2022-01-15
I am new to the big data world, and I am trying to build a Hadoop cluster by using docker. The spark shell did not work with the error message below:
Failed to send RPC 4858956348523471318 to /10.20.42.194:54288: java.nio.channels.ClosedChannelException
cluster.YarnSchedulerBackend$YarnSchedulerEndpoint: Sending RequestExecutors(0,0,Map()) to AM was unsuccessful
The problem looks like it can't connect to the ip address, so I start with testing the connection between spark to the ip address. The ping went through without problems.
Then I look at yarn to see if I can find any logs there, I discovered the error messages below:
Application application_1586040841405_0002 failed 2 times due to AM Container for appattempt_1586040841405_0002_000002 exited with exitCode: -103
Failing this attempt.Diagnostics: [2020-04-04 22:56:04.466]Container [pid=648,containerID=container_e08_1586040841405_0002_02_000001] is running 71436800B beyond the 'VIRTUAL' memory limit. Current usage: 260.6 MB of 1 GB physical memory used; 2.2 GB of 2.1 GB virtual memory used. Killing container.
Dump of the process-tree for container_e08_1586040841405_0002_02_000001 :
|- PID PPID PGRPID SESSID CMD_NAME USER_MODE_TIME(MILLIS) SYSTEM_TIME(MILLIS) VMEM_USAGE(BYTES) RSSMEM_USAGE(PAGES) FULL_CMD_LINE
|- 657 648 648 648 (java) 598 146 2305732608 66012 /usr/lib/jvm/java-8-openjdk-amd64//bin/java -server -Xmx512m -Djava.io.tmpdir=/tmp/hadoop-root/nm-local-dir/usercache/root/appcache/application_1586040841405_0002/container_e08_1586040841405_0002_02_000001/tmp -Dspark.yarn.app.container.log.dir=/opt/hadoop-3.1.1/logs/userlogs/application_1586040841405_0002/container_e08_1586040841405_0002_02_000001 org.apache.spark.deploy.yarn.ExecutorLauncher --arg a7dc3af52bc9:37231 --properties-file /tmp/hadoop-root/nm-local-dir/usercache/root/appcache/application_1586040841405_0002/container_e08_1586040841405_0002_02_000001/__spark_conf__/__spark_conf__.properties
|- 648 646 648 648 (bash) 0 0 20561920 698 /bin/bash -c /usr/lib/jvm/java-8-openjdk-amd64//bin/java -server -Xmx512m -Djava.io.tmpdir=/tmp/hadoop-root/nm-local-dir/usercache/root/appcache/application_1586040841405_0002/container_e08_1586040841405_0002_02_000001/tmp -Dspark.yarn.app.container.log.dir=/opt/hadoop-3.1.1/logs/userlogs/application_1586040841405_0002/container_e08_1586040841405_0002_02_000001 org.apache.spark.deploy.yarn.ExecutorLauncher --arg 'a7dc3af52bc9:37231' --properties-file /tmp/hadoop-root/nm-local-dir/usercache/root/appcache/application_1586040841405_0002/container_e08_1586040841405_0002_02_000001/__spark_conf__/__spark_conf__.properties 1> /opt/hadoop-3.1.1/logs/userlogs/application_1586040841405_0002/container_e08_1586040841405_0002_02_000001/stdout 2> /opt/hadoop-3.1.1/logs/userlogs/application_1586040841405_0002/container_e08_1586040841405_0002_02_000001/stderr
[2020-04-04 22:56:04.519]Container killed on request. Exit code is 143
[2020-04-04 22:56:04.549]Container exited with a non-zero exit code 143.

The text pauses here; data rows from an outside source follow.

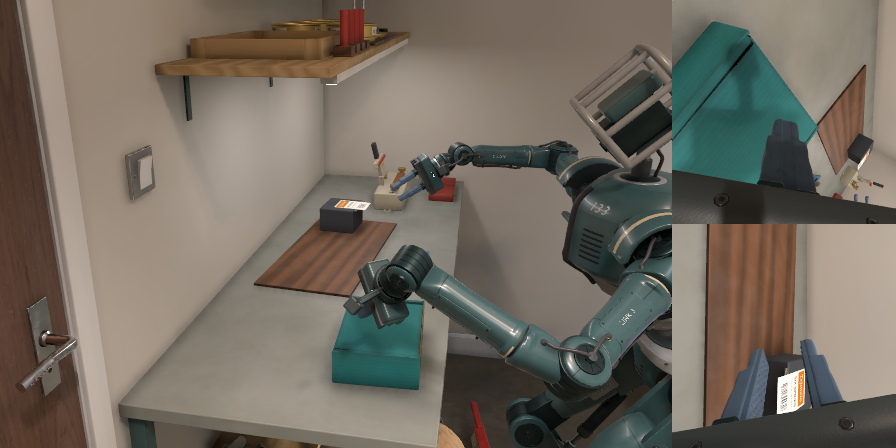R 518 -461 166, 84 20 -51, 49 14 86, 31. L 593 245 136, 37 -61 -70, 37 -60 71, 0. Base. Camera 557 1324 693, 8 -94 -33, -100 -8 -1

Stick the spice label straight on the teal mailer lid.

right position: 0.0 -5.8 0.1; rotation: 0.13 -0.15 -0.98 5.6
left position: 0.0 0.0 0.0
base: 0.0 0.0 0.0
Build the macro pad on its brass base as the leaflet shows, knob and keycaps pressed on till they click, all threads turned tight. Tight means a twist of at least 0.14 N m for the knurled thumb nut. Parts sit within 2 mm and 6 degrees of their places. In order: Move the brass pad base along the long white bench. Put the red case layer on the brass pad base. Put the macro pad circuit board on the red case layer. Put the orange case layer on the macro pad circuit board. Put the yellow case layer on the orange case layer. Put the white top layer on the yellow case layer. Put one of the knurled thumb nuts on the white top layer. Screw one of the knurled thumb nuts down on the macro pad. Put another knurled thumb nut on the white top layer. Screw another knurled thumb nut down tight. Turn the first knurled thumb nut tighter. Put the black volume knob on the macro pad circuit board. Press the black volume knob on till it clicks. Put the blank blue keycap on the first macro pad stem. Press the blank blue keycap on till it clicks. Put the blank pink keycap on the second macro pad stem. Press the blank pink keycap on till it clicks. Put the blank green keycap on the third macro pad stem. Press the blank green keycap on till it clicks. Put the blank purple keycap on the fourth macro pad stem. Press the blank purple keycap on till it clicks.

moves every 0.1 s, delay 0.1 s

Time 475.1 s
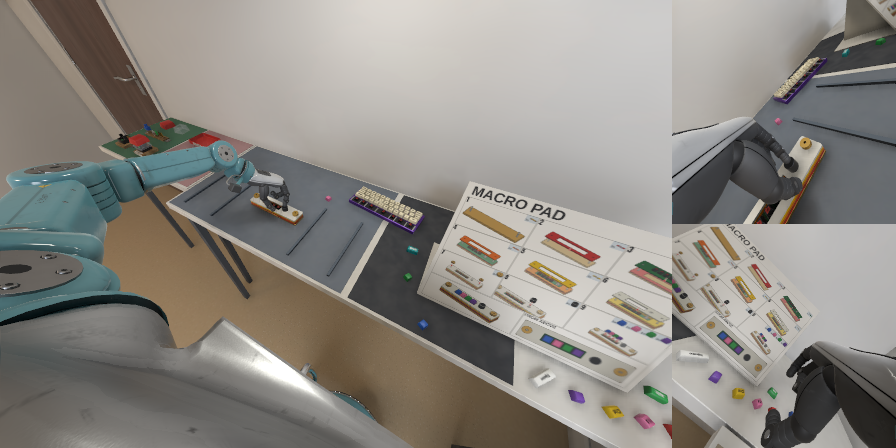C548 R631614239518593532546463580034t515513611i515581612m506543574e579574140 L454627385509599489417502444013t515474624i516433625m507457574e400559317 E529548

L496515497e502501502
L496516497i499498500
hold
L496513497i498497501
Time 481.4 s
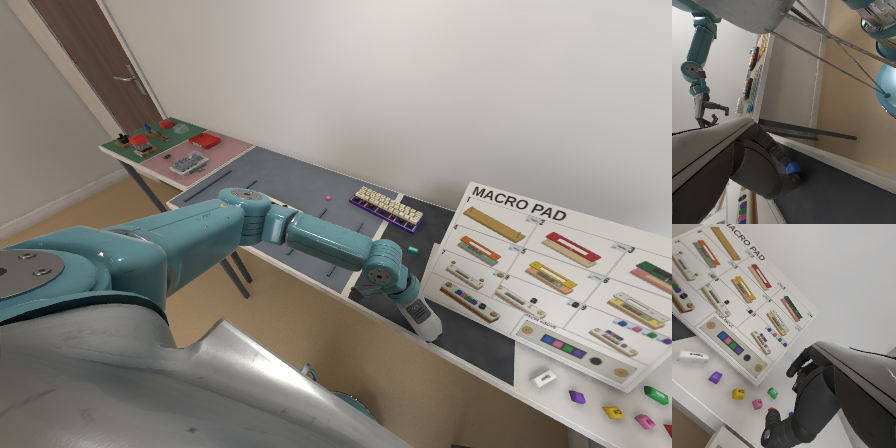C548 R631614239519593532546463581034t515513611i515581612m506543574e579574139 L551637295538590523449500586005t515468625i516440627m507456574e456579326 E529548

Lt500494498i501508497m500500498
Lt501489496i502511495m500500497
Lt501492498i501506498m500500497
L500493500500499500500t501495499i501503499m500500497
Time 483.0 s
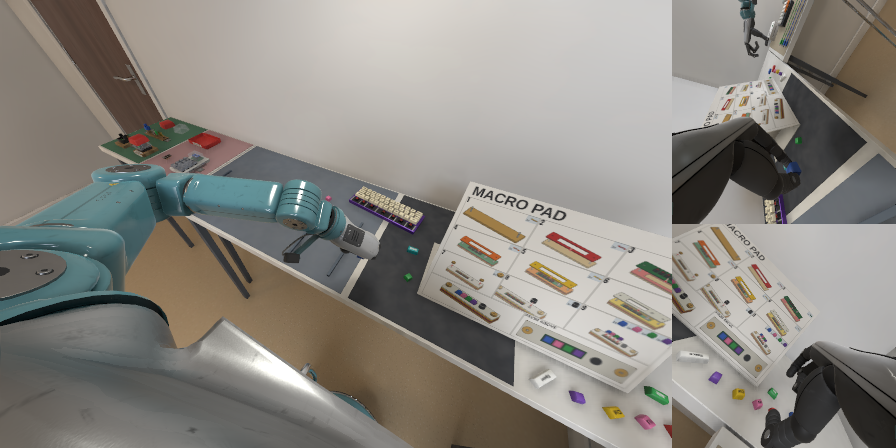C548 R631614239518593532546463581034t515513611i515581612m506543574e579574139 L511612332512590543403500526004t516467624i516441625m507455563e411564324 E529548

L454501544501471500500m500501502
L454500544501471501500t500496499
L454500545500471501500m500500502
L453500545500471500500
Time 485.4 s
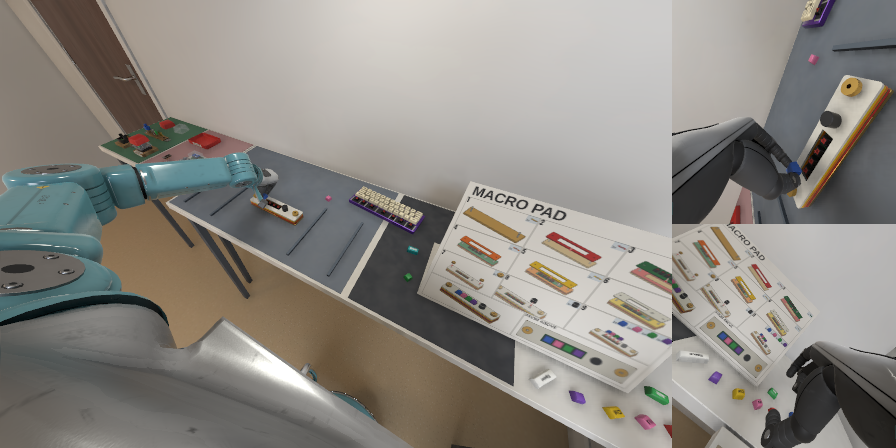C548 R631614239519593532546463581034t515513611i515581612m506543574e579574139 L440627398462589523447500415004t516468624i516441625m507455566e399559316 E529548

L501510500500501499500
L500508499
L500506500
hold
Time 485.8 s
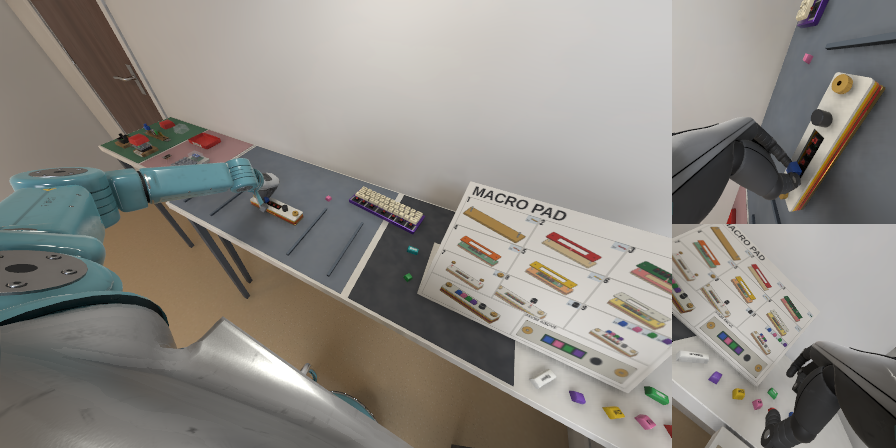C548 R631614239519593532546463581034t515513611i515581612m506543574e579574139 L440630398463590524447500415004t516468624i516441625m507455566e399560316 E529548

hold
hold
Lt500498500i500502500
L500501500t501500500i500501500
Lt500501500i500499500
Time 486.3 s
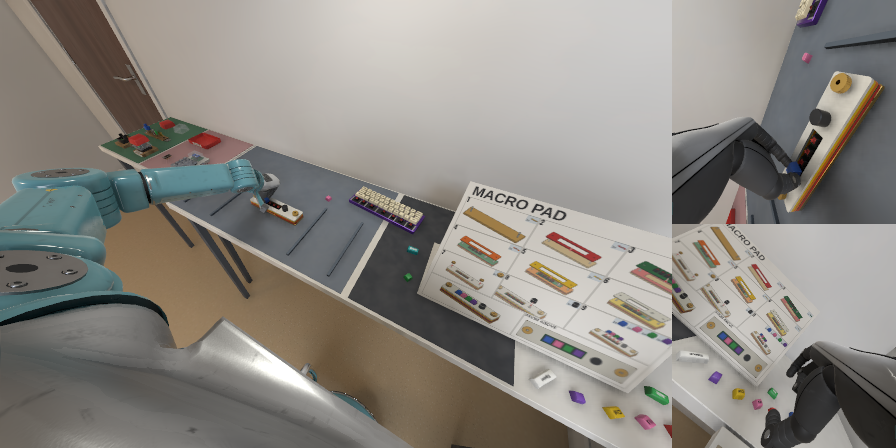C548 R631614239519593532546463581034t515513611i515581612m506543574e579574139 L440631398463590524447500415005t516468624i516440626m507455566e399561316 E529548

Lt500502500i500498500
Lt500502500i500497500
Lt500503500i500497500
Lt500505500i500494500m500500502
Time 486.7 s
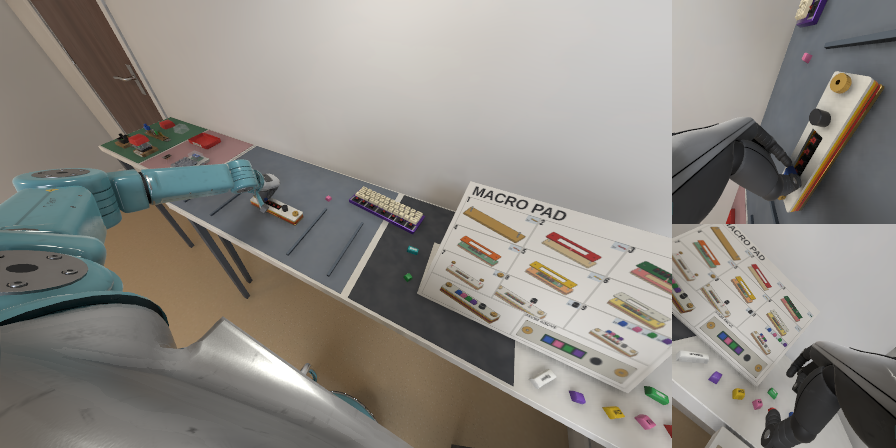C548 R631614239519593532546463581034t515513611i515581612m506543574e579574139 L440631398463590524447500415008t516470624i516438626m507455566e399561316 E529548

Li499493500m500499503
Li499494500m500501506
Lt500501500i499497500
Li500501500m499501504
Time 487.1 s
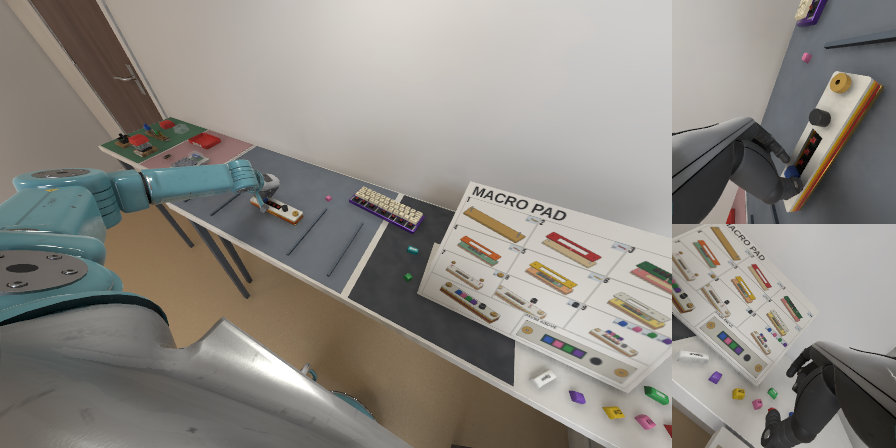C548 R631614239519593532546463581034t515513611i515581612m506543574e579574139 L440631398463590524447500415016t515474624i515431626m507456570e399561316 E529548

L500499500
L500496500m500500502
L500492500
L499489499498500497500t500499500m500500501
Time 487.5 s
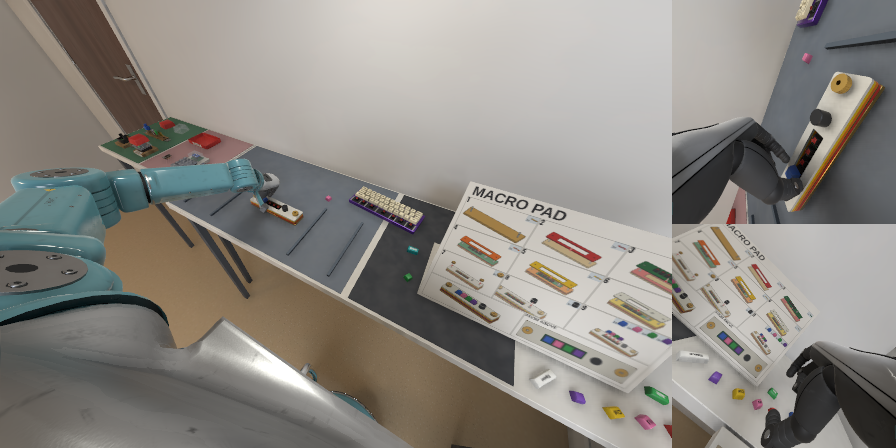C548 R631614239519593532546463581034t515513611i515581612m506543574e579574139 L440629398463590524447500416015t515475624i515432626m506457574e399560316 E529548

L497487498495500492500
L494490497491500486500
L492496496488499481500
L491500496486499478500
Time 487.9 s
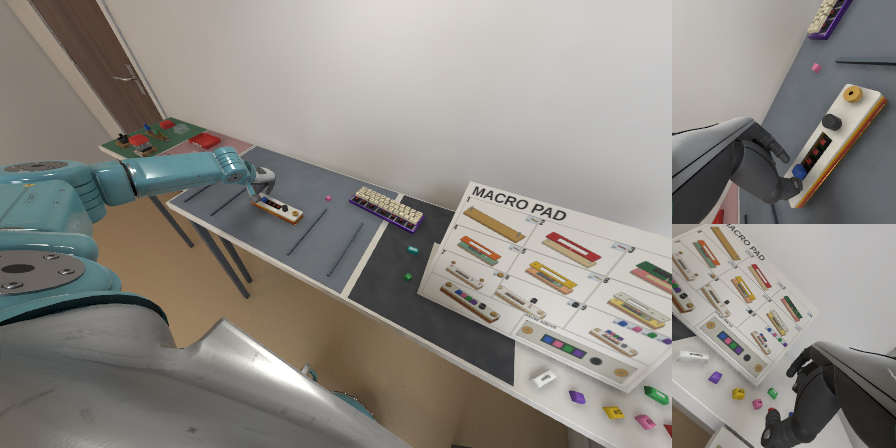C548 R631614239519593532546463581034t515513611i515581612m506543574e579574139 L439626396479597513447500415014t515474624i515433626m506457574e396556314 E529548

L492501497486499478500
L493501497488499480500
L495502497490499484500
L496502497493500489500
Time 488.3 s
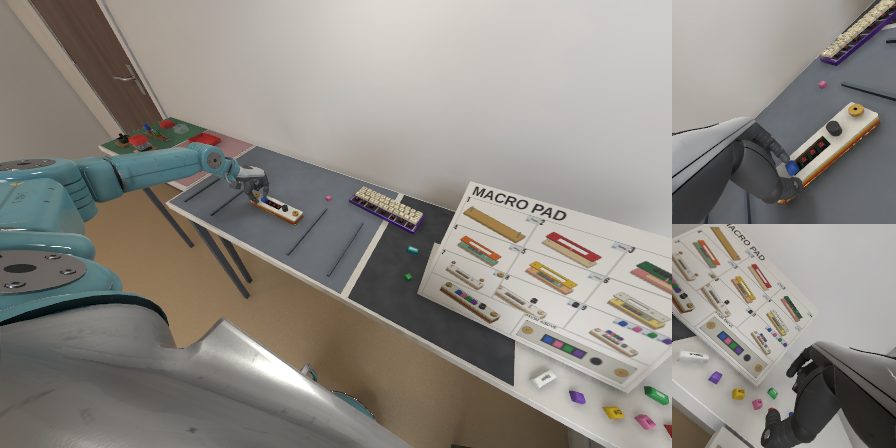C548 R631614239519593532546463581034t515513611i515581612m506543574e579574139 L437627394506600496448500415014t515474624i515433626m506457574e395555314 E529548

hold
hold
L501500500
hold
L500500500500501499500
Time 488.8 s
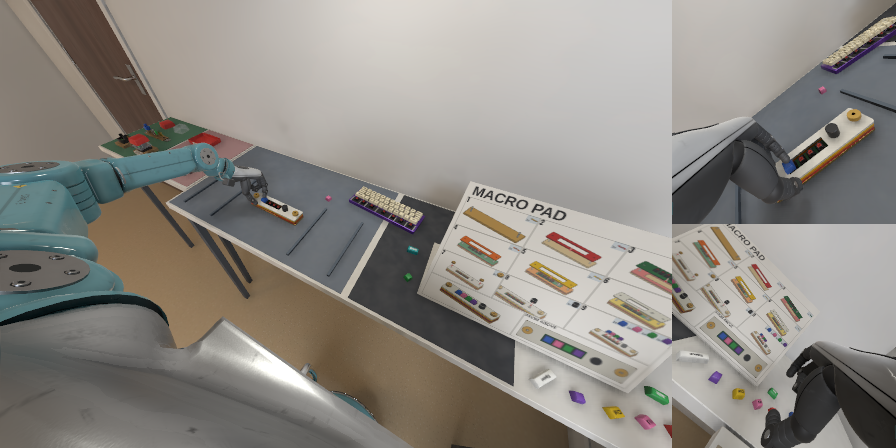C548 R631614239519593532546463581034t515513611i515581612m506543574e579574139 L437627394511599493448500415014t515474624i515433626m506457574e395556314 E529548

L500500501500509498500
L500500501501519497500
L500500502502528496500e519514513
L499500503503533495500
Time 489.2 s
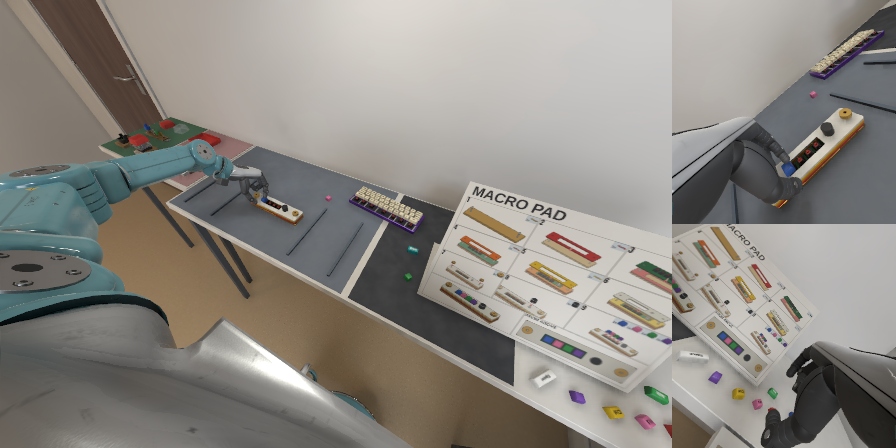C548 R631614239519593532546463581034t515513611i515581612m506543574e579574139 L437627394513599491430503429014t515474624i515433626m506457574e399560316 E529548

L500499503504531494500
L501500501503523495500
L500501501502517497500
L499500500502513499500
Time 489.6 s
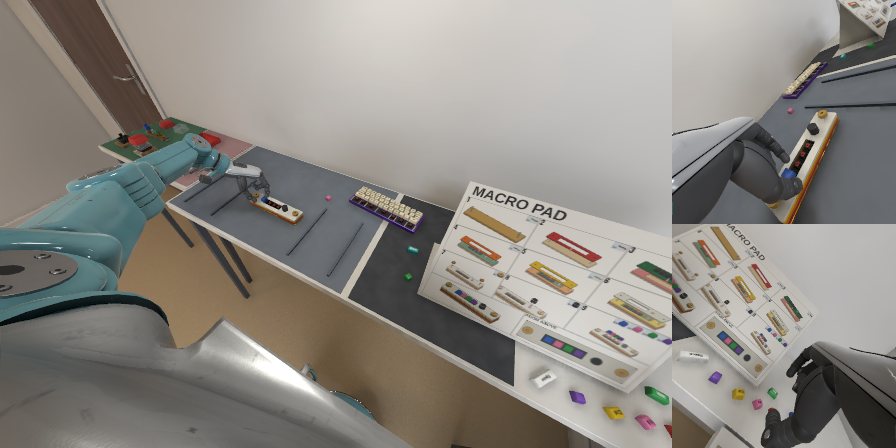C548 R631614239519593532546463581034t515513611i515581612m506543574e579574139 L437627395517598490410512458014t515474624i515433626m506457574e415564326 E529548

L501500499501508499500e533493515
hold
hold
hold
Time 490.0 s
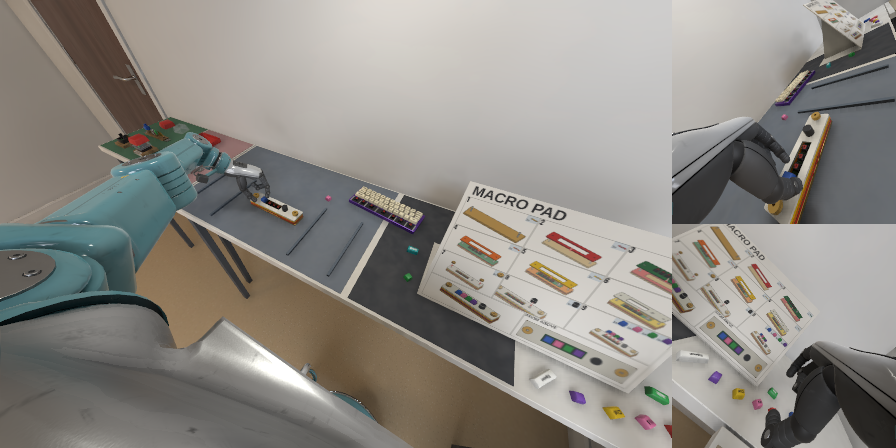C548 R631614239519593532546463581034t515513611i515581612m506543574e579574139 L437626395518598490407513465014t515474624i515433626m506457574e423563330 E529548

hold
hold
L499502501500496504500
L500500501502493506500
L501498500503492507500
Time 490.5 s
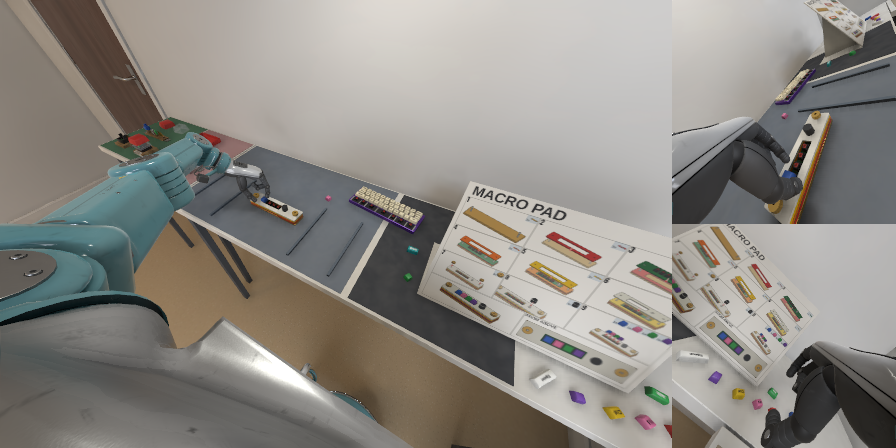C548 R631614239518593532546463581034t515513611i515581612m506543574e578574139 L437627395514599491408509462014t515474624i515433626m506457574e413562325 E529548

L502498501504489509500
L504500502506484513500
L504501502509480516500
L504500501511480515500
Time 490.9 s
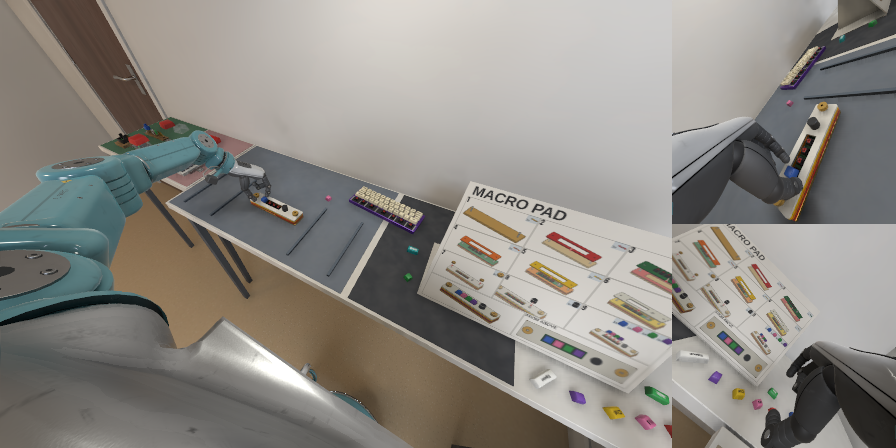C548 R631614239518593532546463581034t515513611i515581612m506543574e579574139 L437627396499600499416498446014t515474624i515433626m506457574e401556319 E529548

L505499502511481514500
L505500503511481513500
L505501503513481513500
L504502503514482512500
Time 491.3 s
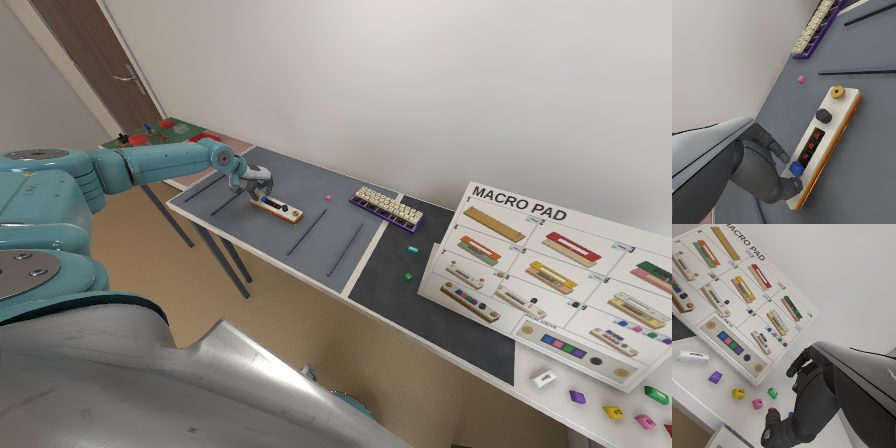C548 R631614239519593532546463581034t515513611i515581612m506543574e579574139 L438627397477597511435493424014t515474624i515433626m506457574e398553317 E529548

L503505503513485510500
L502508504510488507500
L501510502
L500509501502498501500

For more detailed output, check the application tracking page: http://historyserver:8188/applicationhistory/app/application_1586040841405_0002 Then click on links to logs of each attempt.
. Failing the application.
It looks obvious that the job containers were killed because the virtual memory usage exceed the allocated virtual memory error message. As a result, I need to increased the virtual memory.
I found out from official document that there is a config yarn.nodemanager.vmem-pmem-ratio that controls the ratio between physical memory and virtual memory. Increasing the ratio may help. This configuration is under /etc/hadoop/yarn-site.xml.
You can also change the config yarn.nodemanager.vmem-check-enabled to false by allowing virtual memory through hard drive. It could mean the execution of jobs become slower.